Why does this matter?
In The Master and His Emissary, McGilchrist riffs on a parable from Nietzsche and uses it to illustrate a problem in brain lateralization. In the parable, a ruler’s kingdom grows to such a degree that he needs to dispatch his representative (an emissary) to govern the far reaches of the land. The narrow-minded emissary comes to believe he’s smarter than the master and usurps the master, becomes a tyrant, and eventually leading the once-flourishing kingdom to ruin.3 McGilchrist applies this fable to the brain and describes the right hemisphere as the master, the wise one who sees the world as a whole, and the left as the master’s emissary who is given a particular responsibility of executing tasks (abstracting, analyzing, categorizing, etc). The left hemisphere can’t see the whole picture. It loses the forest for the trees. And it’s myopia becomes problematic. Yet, in the modern world (say, the last 500 years — though I think this has been going on for longer than that), the left brain has usurped the right — the emissary has overthrown the master. The cultural results, as we’ve seen have been disastrous.
This is not the space to deal with all the ramifications of this takeover. The Enlightenment, rationalism, the hyper-emphasis on STEM, and so forth could all be part of the conversation. Because the left hemisphere tends to abstract, isolate, and grasp, we can conjecture it plays a role in shaping society’s individualistic tendencies and preying on a desire for control. German sociologist Hartmut Rosa describes this trait of modernity, saying, “The driving cultural force of that form of life we call ‘modern’ is the idea, the hope and desire that we can make the world controllable.”4 This is quite a task and one that causes some anxiety. Rosa observes that “we invariably encounter the world as a ‘point of aggressions’ or as a series of points of aggression.” This leads to “anxiety, frustration, anger, and even despair, which then manifest themselves, among other things, in acts of impotent political aggression.”5
Back to the brain. I believe most of us have a sense of what we think about in a given day (e.g., baseball, kids, what we’re eating for dinner, and a hundred thousand other things); few of us consider how we think. My own story may help to illustrate this point.

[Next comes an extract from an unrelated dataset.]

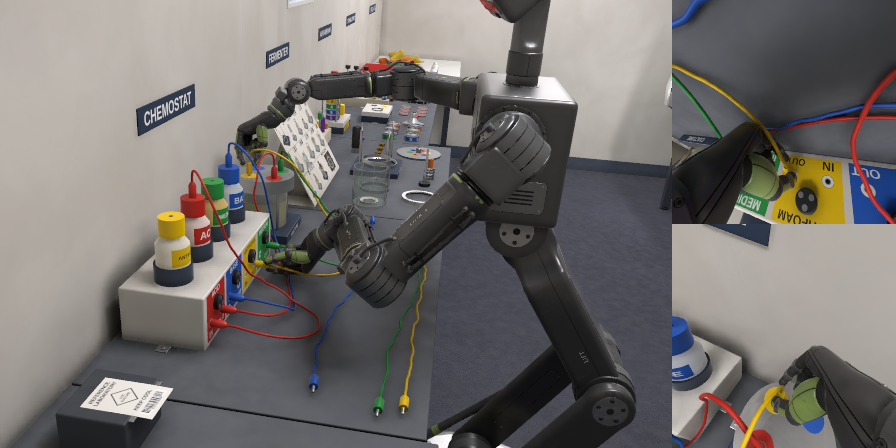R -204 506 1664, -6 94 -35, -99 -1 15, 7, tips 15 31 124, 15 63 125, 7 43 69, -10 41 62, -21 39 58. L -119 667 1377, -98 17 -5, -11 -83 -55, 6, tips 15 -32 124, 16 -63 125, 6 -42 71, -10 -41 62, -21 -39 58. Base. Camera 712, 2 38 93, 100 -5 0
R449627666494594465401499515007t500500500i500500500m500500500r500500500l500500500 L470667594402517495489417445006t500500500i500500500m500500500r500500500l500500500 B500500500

As I wrap up my 17th year in the ministry field, I find it interesting to think about my own experience in ministry along the line of hemispherical difference. When I first began, I was a wide-eyed twenty-two-year-old. I didn’t know up from down or right from left. I was just going. And I was going hard at it. Lots of Holy Spirit fire and stuff like that. And, I saw God doing amazing things in the lives of teens (I was a youth minister at the time). Then, somewhere around 2012 or 2013, I was neck-deep in my MA in Theology and the New Evangelization became popular. FOCUS was making waves in college campus ministry and discipleship became all the rage. (Weddell’s Forming Intentional Disciples was published in 2012, for added context.) I got all caught up in this. The admixture of my academic pursuits, my shiny, new archdiocesan job, and the discipleship craze pushed my experience of ministry into a world of abstraction. Everything became linear and had to follow a kind of logic: process of evangelization; pathway for conversion; discipleship roadmap; discipleship thresholds; the divine renovation of a rebuilt parish. All of it has some value, but, for me, it caused analysis paralysis out the wazoo. I would draft schema after schema, each one innovating on my prior innovation. I studied the stats. I could spew them out and defend my plans. But, at the end of the day, it was all analysis, abstraction, and aggression. And it was dry. And I was dry. And tired.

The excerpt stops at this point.